To accommodate this scenario, some geologists proposed that the terranes involved must have existed at disparate locations and ended up in their present configuration upon significant lateral slip along fault lines. This is also implausible, as the accretionary complex of the Southern Uplands formed at the edge of the Midland Valley Terrane, which at the time represented the margin of Laurentia. This mystery is yet to be solved.

While the Southern Uplands Terrane was developing, a related series of events had started to unfold. East Avalonia – composed of nowadays England and Wales, but also Belgium, Netherlands and Luxembourg, and small parts of France, Germany and Poland – was fast approaching Baltica and Laurentia; it was both pulled forward by the subducting oceanic crust of the Iapetus Ocean and pushed from behind by the growing oceanic crust of the Rheic Ocean. Around 440 million years ago, East Avalonia collided with Baltica. Ten million years later, also with Laurentia. The latter was not a head-on collision, but a rather soft one, in an oblique direction. Some of the sediments were compressed and compacted into rocks, but their mineralogical composition remained largely unaltered. The northwest margin of East Avalonia sank underneath the Southern Uplands Terrane, whose rocks deformed into folds that draped over it.

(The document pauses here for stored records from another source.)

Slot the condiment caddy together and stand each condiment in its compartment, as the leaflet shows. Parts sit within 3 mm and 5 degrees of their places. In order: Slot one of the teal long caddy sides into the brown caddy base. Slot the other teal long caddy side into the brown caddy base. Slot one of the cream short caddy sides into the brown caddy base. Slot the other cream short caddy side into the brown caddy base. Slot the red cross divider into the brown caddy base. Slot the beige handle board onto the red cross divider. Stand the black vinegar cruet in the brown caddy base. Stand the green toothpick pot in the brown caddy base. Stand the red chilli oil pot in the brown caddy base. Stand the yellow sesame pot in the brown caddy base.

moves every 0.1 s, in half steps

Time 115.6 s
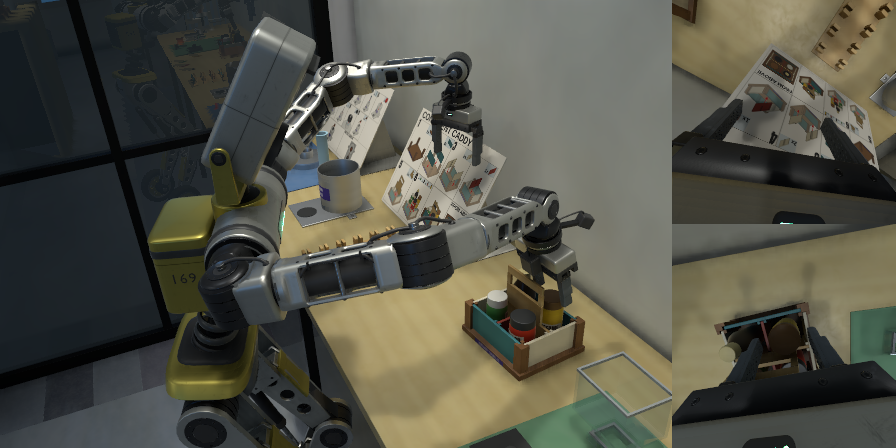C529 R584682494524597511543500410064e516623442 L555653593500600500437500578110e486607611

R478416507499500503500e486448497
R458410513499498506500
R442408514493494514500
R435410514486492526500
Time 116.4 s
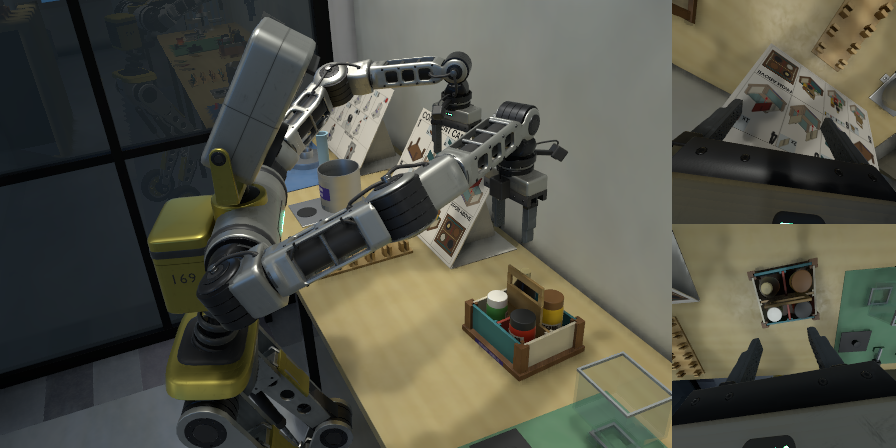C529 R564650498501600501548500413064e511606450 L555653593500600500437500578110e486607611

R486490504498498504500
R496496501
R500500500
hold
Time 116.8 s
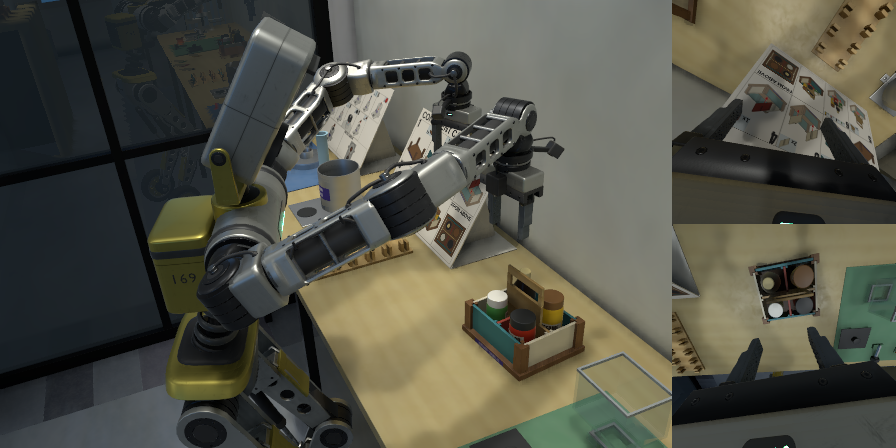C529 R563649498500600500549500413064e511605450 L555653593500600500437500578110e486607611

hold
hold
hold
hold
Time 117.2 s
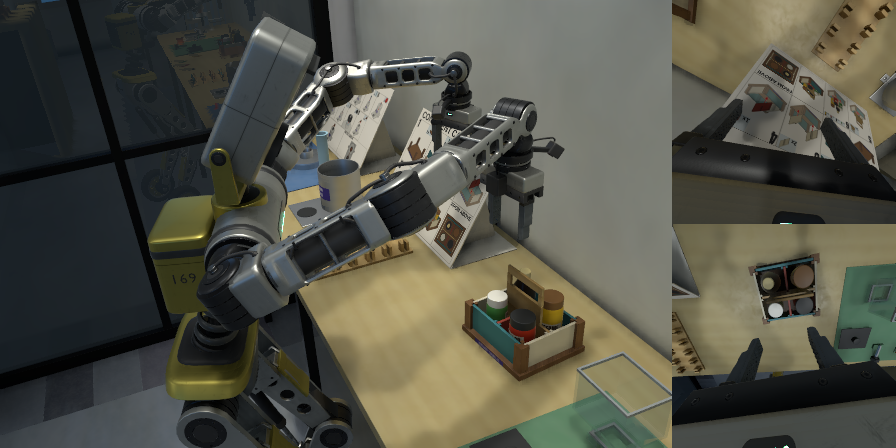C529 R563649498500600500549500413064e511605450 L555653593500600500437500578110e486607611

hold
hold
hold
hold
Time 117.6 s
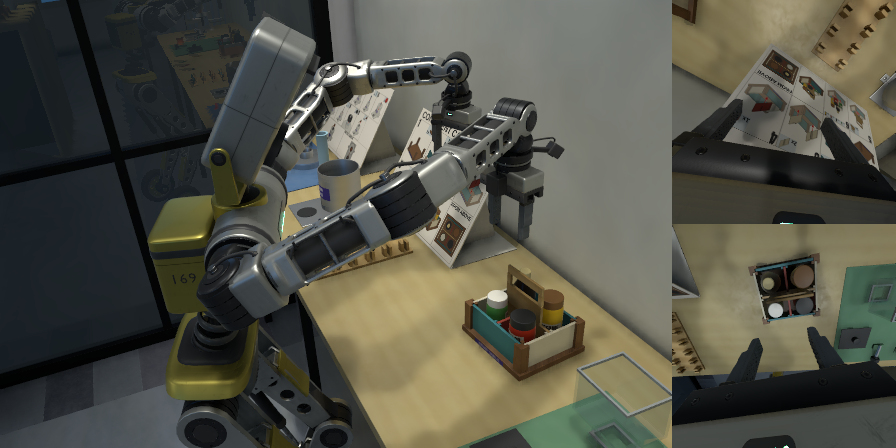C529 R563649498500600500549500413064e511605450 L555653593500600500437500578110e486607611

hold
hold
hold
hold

Around 400 million years ago, West Avalonia – East Avalonia’s sister block that nowadays represents a strip of land in eastern Canada and United States – also collided with Laurentia, while Armorica – another mass of land detached from Gondwana, comprised of the nowadays Armorican Massif in France and the Channel Isles – caught up with East Avalonia and collided with it. The distant effects of this collision were minor, but some of the faults separating the individual wedges of the now stable accretionary complex of the Southern Uplands were reactivated.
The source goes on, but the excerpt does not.